Carmona believes GCSE students were often only taught how to pass an exam, rather than the practical skills needed to navigate real-life situations.
The teaching style at Spanish House London is “much more practical and communicative”.
They use games and activities to let the students enjoy the learning process and teach them to speak and communicate with people in everyday situations when abroad.
While there is evidence to suggest that children are better at language acquisition due to the brain’s elasticity at a young age, Carmona spoke about one of the school’s most enthusiastic students, who is 82.
She said: “She loves the lessons and really has so much fun.
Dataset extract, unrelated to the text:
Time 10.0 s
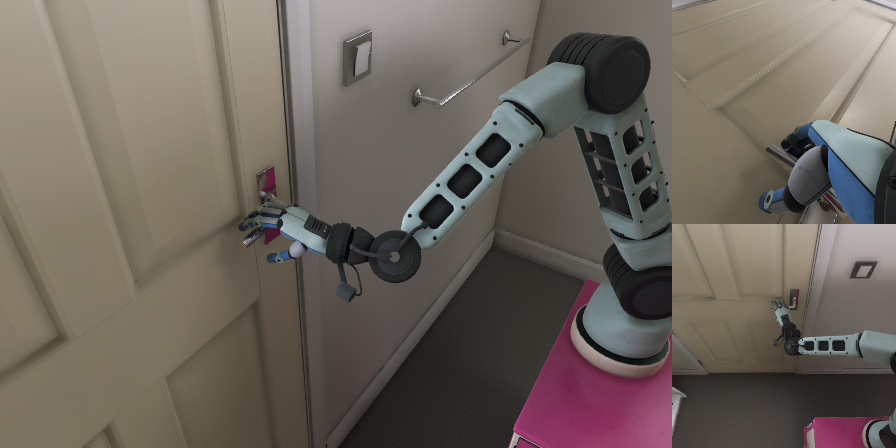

She’s a great contributor to the group.
“So, even though most of our students are young professionals, learning a language is really great at any time of life.
“When you learn to speak another language, you gain a completely new perspective on so many things.”
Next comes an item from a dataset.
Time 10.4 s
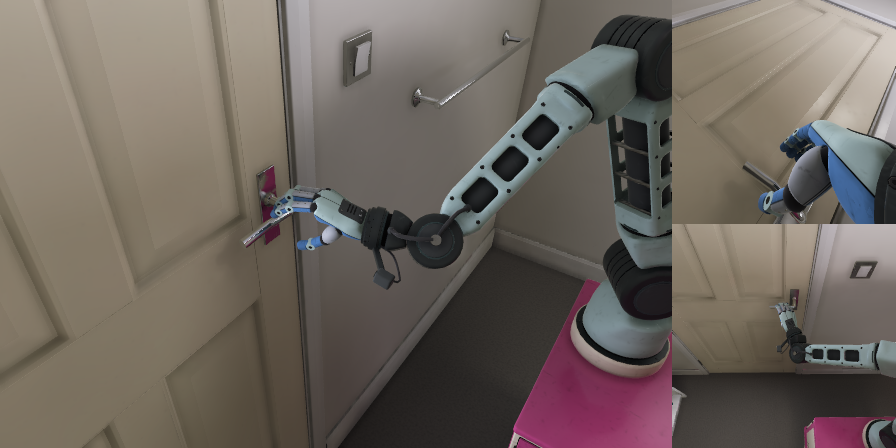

After Mandarin, Spanish has the most native speakers in the world, with approximately 485 million native speakers, according to language software Babbel.
A report by the British Council found that, although Spanish remains the preferred modern foreign language at A-level, this has been a recent development, as previously French was more popular.
British Council Schools Advisor Vicky Gough said: “Spanish is currently the favoured language at A level for numerous reasons.
“There is a perception that it is easier to learn, it is spoken in many countries around the world, and pupils are more likely to have been to Spain or have relatives or friends that have.”
Moreover, Spanish is also more prominent in pop culture across music, films and TV shows, which makes it more ‘attractive’ to pupils.
Gough said: “Although French is still the most popular language at GCSE level, last year’s GCSE exam data shows Spanish had the second largest increase compared to other full course subjects, and is on course to overtake French.”
Data from qualification board JCQ showed that French has been the most popular language to learn at school, but that Spanish entries gradually increased between 2015 and 2022.
However, Gough has expressed a widespread concern towards the overall decline in the number of modern foreign language entries in schools.
The British Council, alongside UCL and Goethe-Institut, has plans to address this decline in exam entries with the introduction of the National Consortium for Languages Education (NCLE).
This initiative aims to ‘reinvigorate and strengthen system-led leadership in languages across England and improve the learning opportunities and outcomes’ for all students by creating up to 25 language hubs.
Funded by the Department for Education, £14.9 million will be spent on re-energising language-learning in state primary and secondary schools across England over the course of three years.
So far, the government has released the names of the first 19 schools which are set to become language hubs, including Ada Lovelace CofE High School in Ealing.